Credo e sostengo ormai da anni che le vacanze servano principalmente a farci riflettere su quanto ci piace (o meno) la nostra vita e il nostro lavoro. Non tutti possiamo permetterci di fare un lavoro che amiamo, che ci appassiona, che ci fa svegliare contenti. E anche chi, come me, ama ciò che fa ed è spinto dal sacro fuoco dell’intraprendenza e dell’imprenditorialità, può stancarsi. A me, ad esempio, mi crea un po’ di frustrazione - può sembrare un paradosso, lo so - che molte delle mie passioni siano diventate un lavoro. E quindi finisco per farle per soldi. È un rischio che si corre quando si sceglie il famoso “lavoro che si ama”. Quello che dovrebbe permetterci, secondo i saggi, di “non lavorare più nemmeno un giorno della nostra vita”. E invece ci porta a non riposare davvero mai, a privarci di quella strana sensazione di fare una cosa per il gusto di farla, e non perché ci porterà un ritorno.

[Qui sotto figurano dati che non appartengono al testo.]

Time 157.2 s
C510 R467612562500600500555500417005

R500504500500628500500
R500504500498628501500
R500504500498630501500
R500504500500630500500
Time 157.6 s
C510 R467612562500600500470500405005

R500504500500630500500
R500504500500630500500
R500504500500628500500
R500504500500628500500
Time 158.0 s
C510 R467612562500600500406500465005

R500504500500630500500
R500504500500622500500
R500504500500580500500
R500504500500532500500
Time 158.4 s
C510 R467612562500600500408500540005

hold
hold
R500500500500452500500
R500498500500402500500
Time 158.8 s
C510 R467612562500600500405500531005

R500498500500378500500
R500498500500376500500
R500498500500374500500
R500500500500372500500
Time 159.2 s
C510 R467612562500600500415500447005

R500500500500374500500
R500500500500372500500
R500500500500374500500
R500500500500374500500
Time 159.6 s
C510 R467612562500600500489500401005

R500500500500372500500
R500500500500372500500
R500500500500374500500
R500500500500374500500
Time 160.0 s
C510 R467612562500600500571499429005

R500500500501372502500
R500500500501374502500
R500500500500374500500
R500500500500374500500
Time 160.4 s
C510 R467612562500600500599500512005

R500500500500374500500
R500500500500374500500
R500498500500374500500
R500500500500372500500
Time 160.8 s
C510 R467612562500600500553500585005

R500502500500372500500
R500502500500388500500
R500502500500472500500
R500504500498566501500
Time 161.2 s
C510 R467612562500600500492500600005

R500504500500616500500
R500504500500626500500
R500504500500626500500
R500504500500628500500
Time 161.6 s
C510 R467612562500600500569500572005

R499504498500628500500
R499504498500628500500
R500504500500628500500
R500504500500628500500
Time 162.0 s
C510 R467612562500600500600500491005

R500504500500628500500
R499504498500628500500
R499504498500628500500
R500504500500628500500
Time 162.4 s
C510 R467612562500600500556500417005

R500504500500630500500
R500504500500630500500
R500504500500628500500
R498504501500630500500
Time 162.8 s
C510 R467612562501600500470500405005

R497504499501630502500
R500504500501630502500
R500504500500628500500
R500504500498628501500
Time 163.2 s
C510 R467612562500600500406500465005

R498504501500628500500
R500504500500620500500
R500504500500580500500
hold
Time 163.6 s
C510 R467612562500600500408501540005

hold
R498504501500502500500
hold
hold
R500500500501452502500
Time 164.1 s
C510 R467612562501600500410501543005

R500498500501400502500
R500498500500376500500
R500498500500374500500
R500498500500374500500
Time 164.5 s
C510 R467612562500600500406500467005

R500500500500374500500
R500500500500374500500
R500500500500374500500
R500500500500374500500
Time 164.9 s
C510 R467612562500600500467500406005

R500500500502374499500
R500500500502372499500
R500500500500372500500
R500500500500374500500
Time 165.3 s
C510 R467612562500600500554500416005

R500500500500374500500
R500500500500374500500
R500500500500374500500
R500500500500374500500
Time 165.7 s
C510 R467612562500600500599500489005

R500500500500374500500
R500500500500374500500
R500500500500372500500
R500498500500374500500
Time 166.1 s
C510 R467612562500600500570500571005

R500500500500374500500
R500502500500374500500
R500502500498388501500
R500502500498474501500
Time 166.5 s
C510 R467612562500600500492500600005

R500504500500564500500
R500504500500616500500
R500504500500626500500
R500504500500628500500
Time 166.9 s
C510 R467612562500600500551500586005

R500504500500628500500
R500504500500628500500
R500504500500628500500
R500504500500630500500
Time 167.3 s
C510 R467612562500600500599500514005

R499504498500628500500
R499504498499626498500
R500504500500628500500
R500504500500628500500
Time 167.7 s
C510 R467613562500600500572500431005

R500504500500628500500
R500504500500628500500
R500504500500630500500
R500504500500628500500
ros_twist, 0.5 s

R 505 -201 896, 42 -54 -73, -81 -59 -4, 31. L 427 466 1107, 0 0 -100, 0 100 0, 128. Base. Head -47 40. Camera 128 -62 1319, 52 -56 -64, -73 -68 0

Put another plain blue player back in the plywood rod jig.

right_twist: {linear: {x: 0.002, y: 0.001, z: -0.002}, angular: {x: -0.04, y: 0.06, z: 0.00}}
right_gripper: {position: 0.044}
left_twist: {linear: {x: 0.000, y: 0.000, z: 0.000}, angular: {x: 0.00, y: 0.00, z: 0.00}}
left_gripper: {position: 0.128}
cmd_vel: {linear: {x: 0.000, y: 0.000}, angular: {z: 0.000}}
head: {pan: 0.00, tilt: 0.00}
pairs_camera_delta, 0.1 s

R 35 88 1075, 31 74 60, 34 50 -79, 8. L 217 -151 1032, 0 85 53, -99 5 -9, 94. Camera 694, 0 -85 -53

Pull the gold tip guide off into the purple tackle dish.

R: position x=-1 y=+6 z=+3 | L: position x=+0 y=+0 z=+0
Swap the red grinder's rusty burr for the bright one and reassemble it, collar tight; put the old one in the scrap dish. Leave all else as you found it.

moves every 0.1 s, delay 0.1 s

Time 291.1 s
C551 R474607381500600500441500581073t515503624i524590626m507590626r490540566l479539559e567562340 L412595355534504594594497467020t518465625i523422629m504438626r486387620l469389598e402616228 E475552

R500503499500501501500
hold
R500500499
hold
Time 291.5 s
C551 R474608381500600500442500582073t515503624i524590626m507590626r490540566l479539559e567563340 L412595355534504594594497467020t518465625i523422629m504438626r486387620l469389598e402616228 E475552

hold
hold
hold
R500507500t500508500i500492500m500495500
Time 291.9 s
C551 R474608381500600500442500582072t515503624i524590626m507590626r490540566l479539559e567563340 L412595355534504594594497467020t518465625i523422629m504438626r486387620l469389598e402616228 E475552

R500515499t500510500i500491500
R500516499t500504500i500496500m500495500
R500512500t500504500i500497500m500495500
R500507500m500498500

Non mi serve essere risposato, perché è altrettanto vero che ho la fortuna (creata nel tempo, non calata dal cielo) di non avvertire una grande stanchezza. Non mi serve essere carico, perché non è la motivazione che cerco, ma la continuità. Quella che mi permette di fare le cose nel giusto tempo e nel giusto modo. La stessa che mi consente di dedicarmi al come del mio lavoro, oltre che al perché. Ho smesso di stilare liste di buoni propositi settembrini, deciso di abolire i nuovi inizi, sebbene gli impegni condivisi aiutino a mantenere le promesse. I miei progetti sono quasi tutti a medio lungo termine, l’unica cosa che mi interessa davvero è spostare pian piano il mio focus verso progetti appaganti e persone di valore. A luglio ho dedicato tempo a persone che avevano fretta di ricevere progetti “da valutare prima dell’inizio delle ferie”. Alcuni di questi non si sono degnati di dare una risposta e siamo al 30 agosto. Con queste persone, oggi posso permettermi di dirlo perché mi sono costruito una professionalità e una reputazione, io non voglio lavorare più. È da loro che voglio staccare, non ad agosto, ma per sempre. Da quelli che non sanno più fare una telefonata, da quelli che si appropriano degli spazi del tuo calendario, quelli che chiedono sempre e non danno mai. Da quelli che non decidono mai, in un epoca in cui chi non decide è già morto, perché il tempo passato a fare riunioni che non portano a nulla è lo stesso di quello che investiamo in ore che producono idee.
È un piccolo lusso, quello di potersi permettere di scegliere con chi lavorare. E io me lo voglio prendere tutto.
Di maglie da calcio e sponsor
Chi mi conosce sa quanto sia appassionato di branding sportivo, tanto da investire in una startup dedicata alle maglie da calcio che si chiama Goallections (spolier).
Per funzionare, uno sponsor deve essere coerente con la maglia. Meglio ancora se quel brand ha un legame con la città, con i tifosi, con la cultura del luogo. La storia è fatta di tanti sponsor dimenticabili, sopratutto in un epoca in cui si tende a riempire tutti gli spazi della maglia. Ma chi davvero si ricorda cosa c'è scritto sulla maggior parte delle maglie delle squadre di calcio? Nessuno, in compenso, dimentica Barilla sulla maglia della Roma, Buitoni su quella del Napoli, Mediolanum su quella del Milan, Ariston su quella della Juventus e Misura su quella dell'Inter.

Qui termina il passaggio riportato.